There was a table under the shutter, and he got on top of it, feeling spry. He had one leg out the shudder when he felt something shove him. With an embarrassing cry, he tumbled out onto the very unforgiving cobblestones. He fell on his arm, and thank the Sacred Family, his bones held. He didn’t squeeze his hand shut, though, because he didn’t want to hurt Betty.

As he laid in pain on the stones, a message flashed in his eyes:

<<<>>>

Good job! Karmic Gauge increased by 1%. You didn’t crush the little darling mouse in your hand!

Current Karmic Gauge: 2% (Still Dark red and flashing)

<<<>>>

Sal groaned. “Ugh. By the Abyssmuck, that hurt!”

The mouse wiggled a little in his hand. “Like I keep saying. Super cursed. You’re going to have to deal with that, right away, before you open for business.”

Sal got to his feet. “I’m a fricking Dark Lord. I’m not opening a tavern.”
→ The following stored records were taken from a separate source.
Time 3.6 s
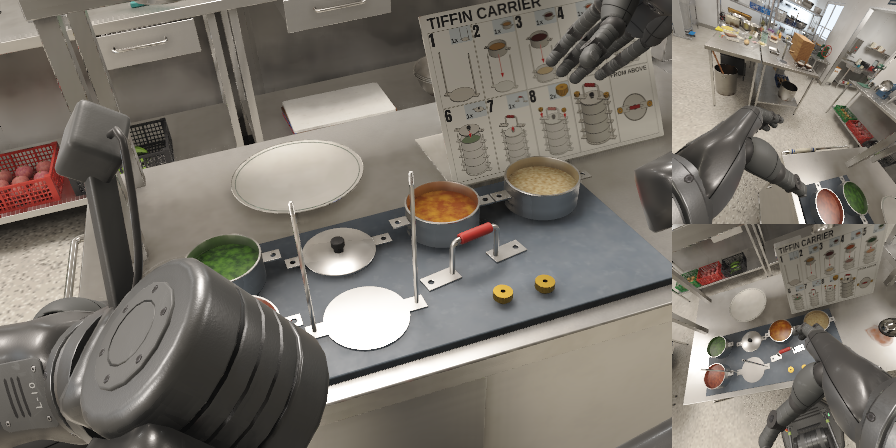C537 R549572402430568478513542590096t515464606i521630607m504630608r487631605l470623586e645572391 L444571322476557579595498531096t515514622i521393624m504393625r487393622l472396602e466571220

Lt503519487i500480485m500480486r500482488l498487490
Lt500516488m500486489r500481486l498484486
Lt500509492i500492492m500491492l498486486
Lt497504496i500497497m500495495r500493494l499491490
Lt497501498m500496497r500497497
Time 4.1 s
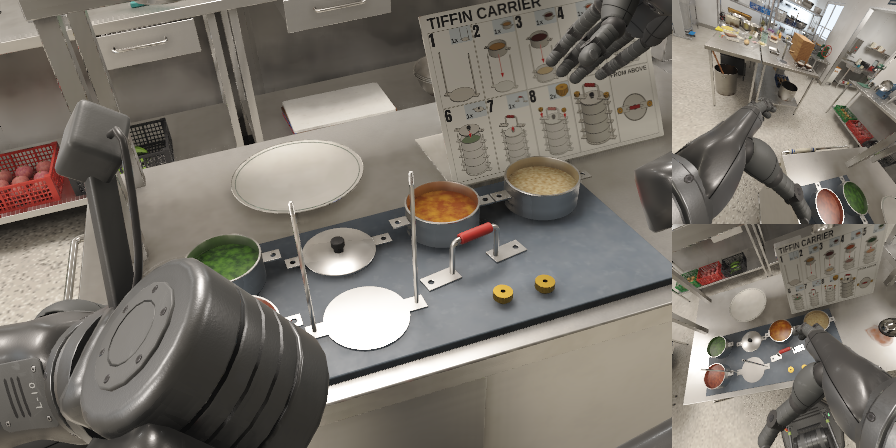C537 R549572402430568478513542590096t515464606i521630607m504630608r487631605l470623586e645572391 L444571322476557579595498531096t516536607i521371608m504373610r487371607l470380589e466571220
“No, you won’t be opening a tavern. All those tower climbers coming in, getting drunk, and getting in a fight. You’d murder someone at some point, and that wouldn’t be good for me. Because, hey, we’re in this together, buddy. And you need some major coinage for chocolate-chip cookies. My appetite has only grown over the millennia.”

Away from the cursed place, Sal felt better. Glancing up, he noticed two things. There was the silhouette of someone in the window upstairs. It was probably the source of clanking and scraping and moaning. There was no telling the gender of the apparition, and second later, it was gone.

Super cursed. Verily.

The second thing he saw?

There was a tower rising up from the center of the city, where the Palace of Despair had been. The tower disappeared into the sky, impossibly tall, impossibly round, with glass windows at intervals as far as the eye could see.

Many of the windows were lit up with a buttery light, but the portal nearest to him were dark as the grave.

“What is that?” he murmured to himself.

Betty laughed. “Such a noob! Getting you up to speed isn’t going to be easy.”

Despite his status as a former frickin’ Dark Lord, the words hurt Sal’s feelings. He did have a lot to learn, and he hated knowing so little after knowing so much.